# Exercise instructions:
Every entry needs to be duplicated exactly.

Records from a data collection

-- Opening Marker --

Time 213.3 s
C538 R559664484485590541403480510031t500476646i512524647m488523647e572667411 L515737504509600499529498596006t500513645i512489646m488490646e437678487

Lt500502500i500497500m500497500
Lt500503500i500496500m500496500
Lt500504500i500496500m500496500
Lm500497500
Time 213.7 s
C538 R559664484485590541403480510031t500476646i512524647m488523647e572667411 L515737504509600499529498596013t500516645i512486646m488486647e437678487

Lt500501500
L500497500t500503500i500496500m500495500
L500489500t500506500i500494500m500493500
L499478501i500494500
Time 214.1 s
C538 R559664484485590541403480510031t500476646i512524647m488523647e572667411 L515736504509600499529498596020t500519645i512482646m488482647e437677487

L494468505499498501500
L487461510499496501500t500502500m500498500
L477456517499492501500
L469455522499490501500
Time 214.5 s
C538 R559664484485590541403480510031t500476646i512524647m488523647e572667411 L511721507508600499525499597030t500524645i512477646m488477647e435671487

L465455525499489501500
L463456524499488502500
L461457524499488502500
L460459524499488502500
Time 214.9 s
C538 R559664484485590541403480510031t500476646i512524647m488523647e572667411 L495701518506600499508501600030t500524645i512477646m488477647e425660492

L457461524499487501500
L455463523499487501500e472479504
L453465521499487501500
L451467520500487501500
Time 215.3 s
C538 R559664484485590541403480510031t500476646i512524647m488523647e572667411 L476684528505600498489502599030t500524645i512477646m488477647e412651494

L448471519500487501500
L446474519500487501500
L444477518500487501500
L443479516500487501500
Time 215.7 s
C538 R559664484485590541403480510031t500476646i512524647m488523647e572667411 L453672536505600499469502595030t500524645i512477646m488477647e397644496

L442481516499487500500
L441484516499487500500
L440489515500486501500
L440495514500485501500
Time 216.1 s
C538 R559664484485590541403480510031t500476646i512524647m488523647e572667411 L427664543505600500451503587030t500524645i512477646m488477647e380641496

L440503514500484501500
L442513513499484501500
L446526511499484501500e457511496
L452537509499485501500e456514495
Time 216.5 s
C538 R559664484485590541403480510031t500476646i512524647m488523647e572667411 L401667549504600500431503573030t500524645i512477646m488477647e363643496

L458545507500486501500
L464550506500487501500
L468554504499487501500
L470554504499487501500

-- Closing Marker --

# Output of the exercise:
Time 213.3 s
C538 R559664484485590541403480510031t500476646i512524647m488523647e572667411 L515737504509600499529498596006t500513645i512489646m488490646e437678487

Lt500502500i500497500m500497500
Lt500503500i500496500m500496500
Lt500504500i500496500m500496500
Lm500497500
Time 213.7 s
C538 R559664484485590541403480510031t500476646i512524647m488523647e572667411 L515737504509600499529498596013t500516645i512486646m488486647e437678487

Lt500501500
L500497500t500503500i500496500m500495500
L500489500t500506500i500494500m500493500
L499478501i500494500
Time 214.1 s
C538 R559664484485590541403480510031t500476646i512524647m488523647e572667411 L515736504509600499529498596020t500519645i512482646m488482647e437677487

L494468505499498501500
L487461510499496501500t500502500m500498500
L477456517499492501500
L469455522499490501500
Time 214.5 s
C538 R559664484485590541403480510031t500476646i512524647m488523647e572667411 L511721507508600499525499597030t500524645i512477646m488477647e435671487

L465455525499489501500
L463456524499488502500
L461457524499488502500
L460459524499488502500
Time 214.9 s
C538 R559664484485590541403480510031t500476646i512524647m488523647e572667411 L495701518506600499508501600030t500524645i512477646m488477647e425660492

L457461524499487501500
L455463523499487501500e472479504
L453465521499487501500
L451467520500487501500
Time 215.3 s
C538 R559664484485590541403480510031t500476646i512524647m488523647e572667411 L476684528505600498489502599030t500524645i512477646m488477647e412651494

L448471519500487501500
L446474519500487501500
L444477518500487501500
L443479516500487501500
Time 215.7 s
C538 R559664484485590541403480510031t500476646i512524647m488523647e572667411 L453672536505600499469502595030t500524645i512477646m488477647e397644496

L442481516499487500500
L441484516499487500500
L440489515500486501500
L440495514500485501500
Time 216.1 s
C538 R559664484485590541403480510031t500476646i512524647m488523647e572667411 L427664543505600500451503587030t500524645i512477646m488477647e380641496

L440503514500484501500
L442513513499484501500
L446526511499484501500e457511496
L452537509499485501500e456514495
Time 216.5 s
C538 R559664484485590541403480510031t500476646i512524647m488523647e572667411 L401667549504600500431503573030t500524645i512477646m488477647e363643496

L458545507500486501500
L464550506500487501500
L468554504499487501500
L470554504499487501500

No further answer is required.